Truest Online

The date is set. 

Her name is Belle.  Like Southern Belle, she texted me.  Ring the bell.  Ding-dong.  

Got it.

I’ve met people online before.  We typically email, talk by phone, then schedule a time to meet in person.

But the virus has changed everything for those concerned about contracting something that should stay with another person.  SWAP!  That’s how Belle refers to it in a text.  She says there is nothing wrong with fear of getting sick or making someone else sick.  In this context, she says, it is a matter of respect. 

I figure we have at least that much in common: our mutual fear.  Maybe it’s something we can build on. 

Or SWOO, she says in another text: Stay With the Original Owner.  Maybe we can build on that too.

The point is, we will be keeping our distance.  In fact, we will be keeping our date online. 

“Remember, the first date is all about first impressions,” Telly says.

For the record, I did not ask a ninety-two-year-old man for dating advise.  However, Telly is ninety-two years of knowledge and experience.  And he’s willing to share.  In fact, he insists.

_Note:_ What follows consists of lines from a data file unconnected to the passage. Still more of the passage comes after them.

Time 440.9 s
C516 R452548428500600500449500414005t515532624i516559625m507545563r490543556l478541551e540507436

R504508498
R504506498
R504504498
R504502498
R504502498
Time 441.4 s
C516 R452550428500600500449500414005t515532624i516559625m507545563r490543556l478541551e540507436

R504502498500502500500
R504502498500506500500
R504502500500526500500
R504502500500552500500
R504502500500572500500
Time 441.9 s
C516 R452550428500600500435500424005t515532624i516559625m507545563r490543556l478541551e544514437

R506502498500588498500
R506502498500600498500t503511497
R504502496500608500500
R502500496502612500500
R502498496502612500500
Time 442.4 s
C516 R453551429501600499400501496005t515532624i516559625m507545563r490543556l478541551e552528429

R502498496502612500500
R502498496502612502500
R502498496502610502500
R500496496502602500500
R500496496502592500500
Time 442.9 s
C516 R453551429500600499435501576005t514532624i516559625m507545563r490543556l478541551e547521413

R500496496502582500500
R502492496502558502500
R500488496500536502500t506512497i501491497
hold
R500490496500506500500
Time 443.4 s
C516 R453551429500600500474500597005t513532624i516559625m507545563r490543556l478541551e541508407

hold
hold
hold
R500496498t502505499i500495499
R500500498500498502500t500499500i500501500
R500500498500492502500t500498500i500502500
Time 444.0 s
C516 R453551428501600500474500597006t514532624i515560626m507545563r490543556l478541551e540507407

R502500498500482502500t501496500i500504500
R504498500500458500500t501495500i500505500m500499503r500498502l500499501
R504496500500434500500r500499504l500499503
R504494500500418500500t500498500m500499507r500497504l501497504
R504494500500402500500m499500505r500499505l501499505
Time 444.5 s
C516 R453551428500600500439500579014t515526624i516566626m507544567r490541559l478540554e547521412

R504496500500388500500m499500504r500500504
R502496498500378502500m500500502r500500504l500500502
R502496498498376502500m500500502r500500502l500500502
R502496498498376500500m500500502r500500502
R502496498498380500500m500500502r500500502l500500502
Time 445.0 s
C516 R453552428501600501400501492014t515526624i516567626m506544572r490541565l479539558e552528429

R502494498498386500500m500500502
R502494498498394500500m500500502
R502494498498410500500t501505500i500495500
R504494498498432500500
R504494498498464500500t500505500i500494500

“So, you can’t wear a hat,” he tells me.

“Then I’m going to have to find the brush.” 

“You are not the only person who has gone three months without a haircut.  Just don’t wear a hat.  That’s not a good first impression.”

“What about second impressions?  Don’t they count?”

“Of course.  If you get that far.”

If I get that far.

“The first date you just talk.  Keep the conversation neutral.  No religion.  No politics.”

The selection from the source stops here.